Problem Context and Proposed Solution

Community discovery in networks often involves identifying subsets of nodes that are more densely connected internally than with the remainder of the network. This task is challenging in large-scale networks, where a global view may not reveal meaningful structures due to their complexity and sheer size. The DEMON (Democratic Estimate of the Modular Organization of a Network) approach addresses this by focusing on local interactions, allowing each node to determine its nearby communities through its immediate connections—its "ego neighborhood"—and then employing label propagation to form local clusters. These are subsequently combined to form a holistic network view.

The DEMON approach is key to effectively handling overlapping community detection, where nodes belong to multiple clusters. It iteratively evaluates communities from each node's perspective, merging them through a deterministic, incremental process based on a set merging threshold, ϵ\epsilon. This innovation is underpinned by computational robustness, as the paper demonstrates the method's determinacy, compositionality, and incrementality, providing a significant advantage in scalability and practical application.

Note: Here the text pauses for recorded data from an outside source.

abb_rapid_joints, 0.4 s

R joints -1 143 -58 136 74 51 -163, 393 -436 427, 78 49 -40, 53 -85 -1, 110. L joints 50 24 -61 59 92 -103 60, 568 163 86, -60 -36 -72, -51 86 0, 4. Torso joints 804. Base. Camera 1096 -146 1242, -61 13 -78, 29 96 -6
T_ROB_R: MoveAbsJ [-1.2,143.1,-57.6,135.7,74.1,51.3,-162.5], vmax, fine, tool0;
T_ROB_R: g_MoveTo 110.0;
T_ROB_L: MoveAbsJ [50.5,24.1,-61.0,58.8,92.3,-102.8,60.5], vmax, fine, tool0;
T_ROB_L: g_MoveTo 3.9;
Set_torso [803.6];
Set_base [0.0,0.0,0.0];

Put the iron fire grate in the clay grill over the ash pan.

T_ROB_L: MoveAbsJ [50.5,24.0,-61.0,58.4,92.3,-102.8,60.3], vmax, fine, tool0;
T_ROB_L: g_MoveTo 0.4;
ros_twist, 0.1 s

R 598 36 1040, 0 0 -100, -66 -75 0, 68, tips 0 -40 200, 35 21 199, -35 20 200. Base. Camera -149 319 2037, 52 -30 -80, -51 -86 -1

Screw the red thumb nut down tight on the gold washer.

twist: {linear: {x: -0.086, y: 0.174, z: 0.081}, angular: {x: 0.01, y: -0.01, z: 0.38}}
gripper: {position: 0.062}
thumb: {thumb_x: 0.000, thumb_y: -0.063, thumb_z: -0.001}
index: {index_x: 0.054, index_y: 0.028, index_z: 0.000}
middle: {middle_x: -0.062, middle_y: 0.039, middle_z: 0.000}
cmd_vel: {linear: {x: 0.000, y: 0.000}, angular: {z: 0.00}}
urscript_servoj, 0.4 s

Empirical Evaluation and Results

DEMON's efficacy is empirically validated using datasets from multiple domains such as social networks, collaborative platforms, and e-commerce networks (e.g., Amazon). The algorithm is benchmarked against competing state-of-the-art methods like Hierarchical Link Clustering, Infomap, Walktrap, and Modularity Maximization. The results demonstrate superior performance in community quality evaluated through F-Measure and Community Quality (CQ), the latter measuring the cohesion of discovery in terms of real-world metadata.

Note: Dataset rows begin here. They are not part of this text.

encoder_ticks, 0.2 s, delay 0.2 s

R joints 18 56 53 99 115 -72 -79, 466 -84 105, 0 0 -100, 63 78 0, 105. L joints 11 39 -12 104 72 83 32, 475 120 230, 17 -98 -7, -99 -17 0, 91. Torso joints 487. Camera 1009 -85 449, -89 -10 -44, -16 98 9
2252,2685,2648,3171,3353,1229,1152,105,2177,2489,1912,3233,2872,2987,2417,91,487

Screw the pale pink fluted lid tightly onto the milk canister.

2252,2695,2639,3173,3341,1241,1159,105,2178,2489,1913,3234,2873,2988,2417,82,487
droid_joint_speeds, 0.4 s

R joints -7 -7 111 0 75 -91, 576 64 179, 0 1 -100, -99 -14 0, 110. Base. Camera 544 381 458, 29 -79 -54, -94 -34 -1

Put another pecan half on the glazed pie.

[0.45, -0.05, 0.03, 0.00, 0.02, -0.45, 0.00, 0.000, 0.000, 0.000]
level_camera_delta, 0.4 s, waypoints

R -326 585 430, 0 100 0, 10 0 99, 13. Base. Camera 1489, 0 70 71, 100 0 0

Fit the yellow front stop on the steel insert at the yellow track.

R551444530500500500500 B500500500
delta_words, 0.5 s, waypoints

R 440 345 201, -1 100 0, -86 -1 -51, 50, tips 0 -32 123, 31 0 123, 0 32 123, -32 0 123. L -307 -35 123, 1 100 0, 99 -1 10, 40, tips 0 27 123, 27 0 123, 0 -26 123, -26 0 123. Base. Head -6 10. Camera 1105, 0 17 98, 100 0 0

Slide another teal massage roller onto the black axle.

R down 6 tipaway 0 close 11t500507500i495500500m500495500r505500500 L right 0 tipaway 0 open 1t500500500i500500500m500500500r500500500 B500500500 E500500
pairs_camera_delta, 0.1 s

For instance, in the Congress and IMDb datasets, DEMON achieves higher F-Measure scores compared to other methods, reflecting better predictive accuracy of node metadata using inferred community structures. This paper emphasizes that DEMON offers more manageable community sizes and a reduced number of detected communities, which are both vital for practical analysis and subsequent knowledge extraction.

Implications and Future Work

This research has important implications for fields relying on community detection in networks, such as social network analysis, recommendation systems, and biological networks. The ability to efficiently detect overlapping communities opens up possibilities for more nuanced insights into multi-faceted social interactions, consumer behavior, and collaborative patterns.

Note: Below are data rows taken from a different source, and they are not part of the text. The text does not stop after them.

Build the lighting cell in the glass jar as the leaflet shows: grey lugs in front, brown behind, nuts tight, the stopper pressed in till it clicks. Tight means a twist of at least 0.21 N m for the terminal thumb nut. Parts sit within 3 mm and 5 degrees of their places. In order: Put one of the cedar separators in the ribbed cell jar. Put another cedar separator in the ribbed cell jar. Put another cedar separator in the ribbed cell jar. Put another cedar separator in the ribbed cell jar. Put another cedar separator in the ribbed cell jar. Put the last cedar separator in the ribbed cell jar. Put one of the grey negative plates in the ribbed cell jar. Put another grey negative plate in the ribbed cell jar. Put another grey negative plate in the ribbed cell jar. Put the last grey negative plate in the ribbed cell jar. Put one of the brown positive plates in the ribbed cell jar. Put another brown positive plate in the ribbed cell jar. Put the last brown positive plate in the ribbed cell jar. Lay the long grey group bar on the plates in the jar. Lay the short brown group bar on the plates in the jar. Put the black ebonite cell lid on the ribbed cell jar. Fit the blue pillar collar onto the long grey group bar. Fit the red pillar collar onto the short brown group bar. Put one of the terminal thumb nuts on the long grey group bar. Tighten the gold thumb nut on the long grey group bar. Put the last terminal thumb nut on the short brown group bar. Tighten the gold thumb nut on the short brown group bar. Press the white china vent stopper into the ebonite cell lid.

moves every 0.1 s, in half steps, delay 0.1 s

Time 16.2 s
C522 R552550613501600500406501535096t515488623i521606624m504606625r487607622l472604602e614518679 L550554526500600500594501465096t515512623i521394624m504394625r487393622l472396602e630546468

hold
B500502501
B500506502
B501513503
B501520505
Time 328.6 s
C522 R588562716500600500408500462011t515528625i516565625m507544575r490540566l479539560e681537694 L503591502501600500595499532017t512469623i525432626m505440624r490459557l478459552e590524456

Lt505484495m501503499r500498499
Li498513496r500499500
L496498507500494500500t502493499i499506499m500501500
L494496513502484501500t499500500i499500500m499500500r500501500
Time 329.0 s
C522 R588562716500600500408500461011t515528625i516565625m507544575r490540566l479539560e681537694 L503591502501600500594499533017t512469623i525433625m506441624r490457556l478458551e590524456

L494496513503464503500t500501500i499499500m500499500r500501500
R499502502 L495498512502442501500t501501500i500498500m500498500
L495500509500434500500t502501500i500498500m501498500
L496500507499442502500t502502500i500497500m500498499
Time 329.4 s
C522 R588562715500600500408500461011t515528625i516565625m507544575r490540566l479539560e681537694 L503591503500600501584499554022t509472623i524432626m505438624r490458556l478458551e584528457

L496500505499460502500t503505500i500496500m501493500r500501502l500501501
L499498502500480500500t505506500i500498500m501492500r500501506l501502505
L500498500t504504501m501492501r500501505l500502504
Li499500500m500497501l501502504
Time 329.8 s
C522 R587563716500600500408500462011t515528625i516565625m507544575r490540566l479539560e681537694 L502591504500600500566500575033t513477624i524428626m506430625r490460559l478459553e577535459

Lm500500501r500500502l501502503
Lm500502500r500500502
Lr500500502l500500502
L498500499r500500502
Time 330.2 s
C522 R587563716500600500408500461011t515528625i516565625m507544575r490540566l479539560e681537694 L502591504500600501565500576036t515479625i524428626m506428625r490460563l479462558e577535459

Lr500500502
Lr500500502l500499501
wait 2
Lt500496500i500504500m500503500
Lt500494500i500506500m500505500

Future developments will likely focus on enhancing the parallelizability of DEMON, allowing it to handle massive networks with billions of nodes effectively. Additionally, further exploration into alternative merging strategies could refine community detection precision. The adaptability of the core approach also suggests potential for integrating different community discovery algorithms within the local-first framework proposed by DEMON, providing versatile solutions tailored to specific types of network data.

Overall, the paper provides a compelling contribution to complex network analytics, presenting a methodology that promises both theoretical rigor and practical applicability in diverse, data-rich environments.